Needed for promotion: If an item on the list is not needed, it should be crossed off but not removed.

~~- [ ] Wireframe/Mockup - Mike~~ ~~- [ ] Committee discussions - Sarah~~ ~~- [ ] Feasibility/Team discussion - Sarah~~ ~~- [ ] Backend requirements - TBD~~ ~~- [ ] Frontend requirements- TBD~~ ~~- [ ] Are new regression tests required for QA - Amy~~

Questions
- [ ] @azaroth42 - if the current dataset passes the test (hasn't strayed too much from the previous dataset) - should the current dataset become the new baseline?
- [ ] @azaroth42 @brent-hartwig Do we want to restrict the endpoint to the current user (instead of an admin specifying to run as a specific user?) QA can then just call the endpoint with each user they intend to test (they don't even need creds, could just call through the middle tier which has the appropriate credentials for each environment)

UAT/LUX Examples:

Example endpoints from LUX to use for development and testing, if applicable.

~~Dependencies/Blocks:~~

~~- Blocked By: Issues that are blocking the completion of the current issue.~~ ~~- Blocking: Issues being blocked by the completion of the current issue.~~

~~Related Github Issues:~~

~~- Issues that contain similar work but are not blocking or being blocked by the current issue.~~

~~Related links:~~

~~- These links can consist of resources, bugherds, etc.~~

~~Wireframe/Mockup:~~ ~~Place wireframe/mockup for the proposed solution at end of ticket.~~

brent-hartwig commented 2 months ago

if the current dataset passes the test (hasn't strayed too much from the previous dataset) - should the current dataset become the new baseline?

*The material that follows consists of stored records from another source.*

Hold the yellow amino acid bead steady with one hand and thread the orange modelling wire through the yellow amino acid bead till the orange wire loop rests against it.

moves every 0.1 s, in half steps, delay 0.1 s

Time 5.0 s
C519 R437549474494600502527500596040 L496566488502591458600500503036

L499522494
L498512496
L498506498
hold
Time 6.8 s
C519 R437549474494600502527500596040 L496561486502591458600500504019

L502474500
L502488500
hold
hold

For the comparison part, perhaps the script could:

Be fed the baseline estimates and calculate the percent change for each.
Return in a format that can be easily captured for future reference/use.

brent-hartwig commented 2 months ago

Do we want to restrict the endpoint to the current user (instead of an admin specifying to run as a specific user?) QA can then just call the endpoint with each user they intend to test (they don't even need creds, could just call through the middle tier which has the appropriate credentials for each environment)

If we want a non-admin to be able to run this, yes, it would need to be limited to the endpoint consumer. That check would likely be for the full LUX endpoint consumer, which is to all documents but wouldn't help us know if the dataset was trying to slight a unit. I'm open to either way --we can change if needed.

Actually, the script has a configuration section. If that was turned into endpoint parameters, it could support both. Endpoint consumers that do not have the ability to invoke code as another user better only specify their username :)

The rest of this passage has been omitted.